For instance, if the last operation during computing a hash function was the kind of integer multiplication where the result has the same length as the operands, then the top bits are the best (because they depend on more of the input bits than the bottom result bits).
On the other hand, if the last operation during computing a hash function was the kind of integer multiplication where the result has a length that is the sum of the lengths of the operands (i.e. where the high bits of the result are not discarded), then the best bits of the result are neither the top bits nor the bottom bits, but the middle bits, for the same reason as before, they are the bits that depend on more of the input bits than either the bottom bits or the top bits of the result. (This fact becomes obvious if you do a long multiplication with pen on paper. After you compute the partial products and you start to add them, you can see that when computing either the top digits or the bottom digits you need to add much less digits from the partial products than when you compute the middle digits, so the middle digits are more thoroughly mixed as functions of the input digits.)
When the last operation is an addition, because the carry bits propagate from the bottom bits towards the top bits, the top bits are the best, because the higher a bit is in the result there are more input bits on which it depends.
And since most languages require each data type to provide its own hash function, you kind of have to assume that the hash is half-assed and bottom bits are better. I think only Rust could make decisions differently here, since it's parametric over hashers, but I haven't seen that done.
Nowadays swisstable and other similar hashtables use the top bits and simd/swar techniques to quickly filter out collisions after determining the starting bucket.

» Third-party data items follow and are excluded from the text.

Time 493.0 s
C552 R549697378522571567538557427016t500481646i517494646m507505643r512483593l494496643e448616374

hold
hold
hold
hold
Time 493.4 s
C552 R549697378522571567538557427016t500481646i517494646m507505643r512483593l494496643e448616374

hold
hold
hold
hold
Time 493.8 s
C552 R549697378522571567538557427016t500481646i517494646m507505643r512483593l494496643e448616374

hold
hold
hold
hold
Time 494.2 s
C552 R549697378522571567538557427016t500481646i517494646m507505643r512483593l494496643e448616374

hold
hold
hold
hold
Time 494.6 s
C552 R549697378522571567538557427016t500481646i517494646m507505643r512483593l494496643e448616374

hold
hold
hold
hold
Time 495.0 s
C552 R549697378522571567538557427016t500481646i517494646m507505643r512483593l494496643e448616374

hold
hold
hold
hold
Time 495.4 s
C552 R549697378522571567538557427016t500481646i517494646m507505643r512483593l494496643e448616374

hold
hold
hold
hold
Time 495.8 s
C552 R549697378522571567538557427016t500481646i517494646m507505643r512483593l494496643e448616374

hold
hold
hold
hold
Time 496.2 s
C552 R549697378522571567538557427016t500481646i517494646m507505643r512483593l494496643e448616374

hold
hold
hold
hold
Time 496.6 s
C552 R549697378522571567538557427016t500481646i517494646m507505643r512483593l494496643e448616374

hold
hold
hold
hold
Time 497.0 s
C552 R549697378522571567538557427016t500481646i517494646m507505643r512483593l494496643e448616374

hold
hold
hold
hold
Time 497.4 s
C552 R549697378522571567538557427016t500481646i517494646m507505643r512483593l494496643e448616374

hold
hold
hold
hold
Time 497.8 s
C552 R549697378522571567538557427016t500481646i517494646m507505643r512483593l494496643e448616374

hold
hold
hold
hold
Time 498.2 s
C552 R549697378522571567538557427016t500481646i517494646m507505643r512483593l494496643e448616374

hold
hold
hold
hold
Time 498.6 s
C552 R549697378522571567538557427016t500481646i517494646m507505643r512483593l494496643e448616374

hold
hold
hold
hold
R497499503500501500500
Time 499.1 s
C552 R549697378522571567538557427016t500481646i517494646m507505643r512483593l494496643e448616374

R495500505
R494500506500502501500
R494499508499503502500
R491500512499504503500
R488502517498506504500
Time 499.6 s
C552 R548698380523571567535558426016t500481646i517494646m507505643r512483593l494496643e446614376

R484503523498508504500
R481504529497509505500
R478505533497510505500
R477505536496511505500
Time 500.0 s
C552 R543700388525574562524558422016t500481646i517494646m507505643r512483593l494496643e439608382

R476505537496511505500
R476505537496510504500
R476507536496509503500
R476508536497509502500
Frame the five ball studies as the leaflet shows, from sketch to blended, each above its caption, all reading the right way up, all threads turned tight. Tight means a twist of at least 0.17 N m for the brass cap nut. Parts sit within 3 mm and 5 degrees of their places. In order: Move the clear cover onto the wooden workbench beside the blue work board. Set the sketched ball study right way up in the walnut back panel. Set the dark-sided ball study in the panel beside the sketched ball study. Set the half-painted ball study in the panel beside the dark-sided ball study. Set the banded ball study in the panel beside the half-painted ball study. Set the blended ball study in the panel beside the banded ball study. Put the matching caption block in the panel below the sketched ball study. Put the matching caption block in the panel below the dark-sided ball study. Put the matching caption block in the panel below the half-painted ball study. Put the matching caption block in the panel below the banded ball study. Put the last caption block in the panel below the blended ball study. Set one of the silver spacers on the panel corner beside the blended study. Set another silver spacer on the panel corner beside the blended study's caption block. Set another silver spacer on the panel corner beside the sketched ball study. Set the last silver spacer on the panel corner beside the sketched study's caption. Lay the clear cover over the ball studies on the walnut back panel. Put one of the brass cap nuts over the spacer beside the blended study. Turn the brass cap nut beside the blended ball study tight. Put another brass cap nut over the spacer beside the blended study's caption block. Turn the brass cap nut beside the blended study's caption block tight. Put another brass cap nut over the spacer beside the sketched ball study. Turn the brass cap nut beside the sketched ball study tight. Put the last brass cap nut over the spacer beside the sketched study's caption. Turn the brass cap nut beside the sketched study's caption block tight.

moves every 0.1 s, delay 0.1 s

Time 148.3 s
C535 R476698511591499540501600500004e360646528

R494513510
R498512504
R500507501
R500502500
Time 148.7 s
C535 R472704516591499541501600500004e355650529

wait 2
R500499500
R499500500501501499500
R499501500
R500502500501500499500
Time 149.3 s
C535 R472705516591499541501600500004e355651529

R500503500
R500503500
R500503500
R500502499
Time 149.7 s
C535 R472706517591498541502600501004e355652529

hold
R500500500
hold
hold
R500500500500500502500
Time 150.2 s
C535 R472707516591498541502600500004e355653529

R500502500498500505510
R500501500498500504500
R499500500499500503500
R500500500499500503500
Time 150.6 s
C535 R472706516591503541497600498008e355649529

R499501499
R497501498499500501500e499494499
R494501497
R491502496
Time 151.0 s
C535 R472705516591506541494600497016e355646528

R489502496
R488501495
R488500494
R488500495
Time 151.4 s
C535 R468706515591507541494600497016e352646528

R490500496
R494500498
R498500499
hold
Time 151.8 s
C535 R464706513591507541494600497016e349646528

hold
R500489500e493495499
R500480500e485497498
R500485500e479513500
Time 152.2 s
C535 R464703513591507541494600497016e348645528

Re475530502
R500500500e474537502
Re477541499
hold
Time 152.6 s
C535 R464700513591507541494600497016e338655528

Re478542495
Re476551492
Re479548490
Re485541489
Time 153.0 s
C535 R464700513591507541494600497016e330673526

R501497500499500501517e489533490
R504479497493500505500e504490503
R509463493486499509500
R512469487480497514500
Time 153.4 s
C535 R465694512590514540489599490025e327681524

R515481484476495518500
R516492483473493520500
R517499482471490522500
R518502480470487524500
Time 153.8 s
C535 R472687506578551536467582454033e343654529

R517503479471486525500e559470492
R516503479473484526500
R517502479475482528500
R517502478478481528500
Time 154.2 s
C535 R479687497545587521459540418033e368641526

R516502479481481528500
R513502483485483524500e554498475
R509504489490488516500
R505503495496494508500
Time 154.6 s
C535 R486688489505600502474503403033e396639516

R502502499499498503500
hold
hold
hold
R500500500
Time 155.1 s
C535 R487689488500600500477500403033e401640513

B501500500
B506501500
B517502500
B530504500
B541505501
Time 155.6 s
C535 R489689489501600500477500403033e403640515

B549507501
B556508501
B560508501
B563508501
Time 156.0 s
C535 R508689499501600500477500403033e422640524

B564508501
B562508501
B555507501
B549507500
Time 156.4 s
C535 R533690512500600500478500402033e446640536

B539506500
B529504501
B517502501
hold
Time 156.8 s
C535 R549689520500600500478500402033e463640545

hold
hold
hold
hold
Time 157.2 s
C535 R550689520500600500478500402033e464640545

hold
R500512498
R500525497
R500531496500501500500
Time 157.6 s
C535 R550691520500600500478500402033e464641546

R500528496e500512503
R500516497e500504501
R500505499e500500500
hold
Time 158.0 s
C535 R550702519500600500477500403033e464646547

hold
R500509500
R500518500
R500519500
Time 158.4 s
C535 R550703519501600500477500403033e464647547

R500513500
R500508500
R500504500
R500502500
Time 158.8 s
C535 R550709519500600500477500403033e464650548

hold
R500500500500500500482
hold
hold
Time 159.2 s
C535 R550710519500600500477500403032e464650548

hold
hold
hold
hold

When other operations are used, there may be other bits with higher entropy. For example, when full-length multiplication is used (i.e. where the length of the result is the sum of the lengths of the operands), the middle bits have the highest entropy, not the top bits. On CPUs like the Intel/AMD x86-64 CPUs, where fast long multiplication instructions are available, this can be exploited in more performant hash functions and PRNGs.
In hash functions, additions and multiplications are frequently used together with rotations, in order to redistribute the entropy from the top bits to the bottom bits, during the following operations.